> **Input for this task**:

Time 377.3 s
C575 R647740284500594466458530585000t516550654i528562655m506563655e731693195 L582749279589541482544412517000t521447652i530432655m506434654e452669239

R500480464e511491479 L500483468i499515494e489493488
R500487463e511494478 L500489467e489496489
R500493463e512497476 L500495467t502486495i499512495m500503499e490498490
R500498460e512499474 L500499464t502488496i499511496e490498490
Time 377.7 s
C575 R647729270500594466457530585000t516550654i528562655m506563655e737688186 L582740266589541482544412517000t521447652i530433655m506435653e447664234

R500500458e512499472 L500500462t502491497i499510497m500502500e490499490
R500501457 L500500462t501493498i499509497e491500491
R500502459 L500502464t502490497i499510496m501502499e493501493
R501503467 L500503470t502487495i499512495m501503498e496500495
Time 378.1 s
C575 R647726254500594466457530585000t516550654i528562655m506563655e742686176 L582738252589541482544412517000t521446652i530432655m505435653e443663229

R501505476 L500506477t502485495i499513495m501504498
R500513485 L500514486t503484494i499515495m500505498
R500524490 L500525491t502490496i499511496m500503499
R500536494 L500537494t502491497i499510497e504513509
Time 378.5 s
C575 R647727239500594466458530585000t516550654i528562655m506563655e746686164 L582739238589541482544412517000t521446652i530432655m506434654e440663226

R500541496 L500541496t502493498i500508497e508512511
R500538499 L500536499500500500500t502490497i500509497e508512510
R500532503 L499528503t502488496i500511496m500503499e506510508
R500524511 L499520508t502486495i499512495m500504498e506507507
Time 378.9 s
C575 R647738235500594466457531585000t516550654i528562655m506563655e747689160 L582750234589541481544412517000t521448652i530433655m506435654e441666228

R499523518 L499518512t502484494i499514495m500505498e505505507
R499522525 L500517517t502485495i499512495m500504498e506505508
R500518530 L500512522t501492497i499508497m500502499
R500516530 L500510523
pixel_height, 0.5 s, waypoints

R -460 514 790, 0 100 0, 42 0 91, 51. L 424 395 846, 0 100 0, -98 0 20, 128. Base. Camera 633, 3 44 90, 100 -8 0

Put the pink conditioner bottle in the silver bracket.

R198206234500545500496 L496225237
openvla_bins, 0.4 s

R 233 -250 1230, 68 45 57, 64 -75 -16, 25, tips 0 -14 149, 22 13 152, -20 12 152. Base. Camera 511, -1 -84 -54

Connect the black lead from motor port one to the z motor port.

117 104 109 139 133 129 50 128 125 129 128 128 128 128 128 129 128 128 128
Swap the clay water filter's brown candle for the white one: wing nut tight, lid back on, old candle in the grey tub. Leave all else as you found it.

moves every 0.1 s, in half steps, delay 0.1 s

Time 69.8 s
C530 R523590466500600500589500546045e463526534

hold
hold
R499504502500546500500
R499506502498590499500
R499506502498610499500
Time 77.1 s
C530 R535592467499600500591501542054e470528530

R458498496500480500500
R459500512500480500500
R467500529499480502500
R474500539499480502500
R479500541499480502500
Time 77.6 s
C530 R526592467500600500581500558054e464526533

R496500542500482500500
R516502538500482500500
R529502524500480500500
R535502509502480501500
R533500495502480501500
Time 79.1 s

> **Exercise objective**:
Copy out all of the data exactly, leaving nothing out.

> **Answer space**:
Time 377.3 s
C575 R647740284500594466458530585000t516550654i528562655m506563655e731693195 L582749279589541482544412517000t521447652i530432655m506434654e452669239

R500480464e511491479 L500483468i499515494e489493488
R500487463e511494478 L500489467e489496489
R500493463e512497476 L500495467t502486495i499512495m500503499e490498490
R500498460e512499474 L500499464t502488496i499511496e490498490
Time 377.7 s
C575 R647729270500594466457530585000t516550654i528562655m506563655e737688186 L582740266589541482544412517000t521447652i530433655m506435653e447664234

R500500458e512499472 L500500462t502491497i499510497m500502500e490499490
R500501457 L500500462t501493498i499509497e491500491
R500502459 L500502464t502490497i499510496m501502499e493501493
R501503467 L500503470t502487495i499512495m501503498e496500495
Time 378.1 s
C575 R647726254500594466457530585000t516550654i528562655m506563655e742686176 L582738252589541482544412517000t521446652i530432655m505435653e443663229

R501505476 L500506477t502485495i499513495m501504498
R500513485 L500514486t503484494i499515495m500505498
R500524490 L500525491t502490496i499511496m500503499
R500536494 L500537494t502491497i499510497e504513509
Time 378.5 s
C575 R647727239500594466458530585000t516550654i528562655m506563655e746686164 L582739238589541482544412517000t521446652i530432655m506434654e440663226

R500541496 L500541496t502493498i500508497e508512511
R500538499 L500536499500500500500t502490497i500509497e508512510
R500532503 L499528503t502488496i500511496m500503499e506510508
R500524511 L499520508t502486495i499512495m500504498e506507507
Time 378.9 s
C575 R647738235500594466457531585000t516550654i528562655m506563655e747689160 L582750234589541481544412517000t521448652i530433655m506435654e441666228

R499523518 L499518512t502484494i499514495m500505498e505505507
R499522525 L500517517t502485495i499512495m500504498e506505508
R500518530 L500512522t501492497i499508497m500502499
R500516530 L500510523
pixel_height, 0.5 s, waypoints

R -460 514 790, 0 100 0, 42 0 91, 51. L 424 395 846, 0 100 0, -98 0 20, 128. Base. Camera 633, 3 44 90, 100 -8 0

Put the pink conditioner bottle in the silver bracket.

R198206234500545500496 L496225237
openvla_bins, 0.4 s

R 233 -250 1230, 68 45 57, 64 -75 -16, 25, tips 0 -14 149, 22 13 152, -20 12 152. Base. Camera 511, -1 -84 -54

Connect the black lead from motor port one to the z motor port.

117 104 109 139 133 129 50 128 125 129 128 128 128 128 128 129 128 128 128
Swap the clay water filter's brown candle for the white one: wing nut tight, lid back on, old candle in the grey tub. Leave all else as you found it.

moves every 0.1 s, in half steps, delay 0.1 s

Time 69.8 s
C530 R523590466500600500589500546045e463526534

hold
hold
R499504502500546500500
R499506502498590499500
R499506502498610499500
Time 77.1 s
C530 R535592467499600500591501542054e470528530

R458498496500480500500
R459500512500480500500
R467500529499480502500
R474500539499480502500
R479500541499480502500
Time 77.6 s
C530 R526592467500600500581500558054e464526533

R496500542500482500500
R516502538500482500500
R529502524500480500500
R535502509502480501500
R533500495502480501500
Time 79.1 s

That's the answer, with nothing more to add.